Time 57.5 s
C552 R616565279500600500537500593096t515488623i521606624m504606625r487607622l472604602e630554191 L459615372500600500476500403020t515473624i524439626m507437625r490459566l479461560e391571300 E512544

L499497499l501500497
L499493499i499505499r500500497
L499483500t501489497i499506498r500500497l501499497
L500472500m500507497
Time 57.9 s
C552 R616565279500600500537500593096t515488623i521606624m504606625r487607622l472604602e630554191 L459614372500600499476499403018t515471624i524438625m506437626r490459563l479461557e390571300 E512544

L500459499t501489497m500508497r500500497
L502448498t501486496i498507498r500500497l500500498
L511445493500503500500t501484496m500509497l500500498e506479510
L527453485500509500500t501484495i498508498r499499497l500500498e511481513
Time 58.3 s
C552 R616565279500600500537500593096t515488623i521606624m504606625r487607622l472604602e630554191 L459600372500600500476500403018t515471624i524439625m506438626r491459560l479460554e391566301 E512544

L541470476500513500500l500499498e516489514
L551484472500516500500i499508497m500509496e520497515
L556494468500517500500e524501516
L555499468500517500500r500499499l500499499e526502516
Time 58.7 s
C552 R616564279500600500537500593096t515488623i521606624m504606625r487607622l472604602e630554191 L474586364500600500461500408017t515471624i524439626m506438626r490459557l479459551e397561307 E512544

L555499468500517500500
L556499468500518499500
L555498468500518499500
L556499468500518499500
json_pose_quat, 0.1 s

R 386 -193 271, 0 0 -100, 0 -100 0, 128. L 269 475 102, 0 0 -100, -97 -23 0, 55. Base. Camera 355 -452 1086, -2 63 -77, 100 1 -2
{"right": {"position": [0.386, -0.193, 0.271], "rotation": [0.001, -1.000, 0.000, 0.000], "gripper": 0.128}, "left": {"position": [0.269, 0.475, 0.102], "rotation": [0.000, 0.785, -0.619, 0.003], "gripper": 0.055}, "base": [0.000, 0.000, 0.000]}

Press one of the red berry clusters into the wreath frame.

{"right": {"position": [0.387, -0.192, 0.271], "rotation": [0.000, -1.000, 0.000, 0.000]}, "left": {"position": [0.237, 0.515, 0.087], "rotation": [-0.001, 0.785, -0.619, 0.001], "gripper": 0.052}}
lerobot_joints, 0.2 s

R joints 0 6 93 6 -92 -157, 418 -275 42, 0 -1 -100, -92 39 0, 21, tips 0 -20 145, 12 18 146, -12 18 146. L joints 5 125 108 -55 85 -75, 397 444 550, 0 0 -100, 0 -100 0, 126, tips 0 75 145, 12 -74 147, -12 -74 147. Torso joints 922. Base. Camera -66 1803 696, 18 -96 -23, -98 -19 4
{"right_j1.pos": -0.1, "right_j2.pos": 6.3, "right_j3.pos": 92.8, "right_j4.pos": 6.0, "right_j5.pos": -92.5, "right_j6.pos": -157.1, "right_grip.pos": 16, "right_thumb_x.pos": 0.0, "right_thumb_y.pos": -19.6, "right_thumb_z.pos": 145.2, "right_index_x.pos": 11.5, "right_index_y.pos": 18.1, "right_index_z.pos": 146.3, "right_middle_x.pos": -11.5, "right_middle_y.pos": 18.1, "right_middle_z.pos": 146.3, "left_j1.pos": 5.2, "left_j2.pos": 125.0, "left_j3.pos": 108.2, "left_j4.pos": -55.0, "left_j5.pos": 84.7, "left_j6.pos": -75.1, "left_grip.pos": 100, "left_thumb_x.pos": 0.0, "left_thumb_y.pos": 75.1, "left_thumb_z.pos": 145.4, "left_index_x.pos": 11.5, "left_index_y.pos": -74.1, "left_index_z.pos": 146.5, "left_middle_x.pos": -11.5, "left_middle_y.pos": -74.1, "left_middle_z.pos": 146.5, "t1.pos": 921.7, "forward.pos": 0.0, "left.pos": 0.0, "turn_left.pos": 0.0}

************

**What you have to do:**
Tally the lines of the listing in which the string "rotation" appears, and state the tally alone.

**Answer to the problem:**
2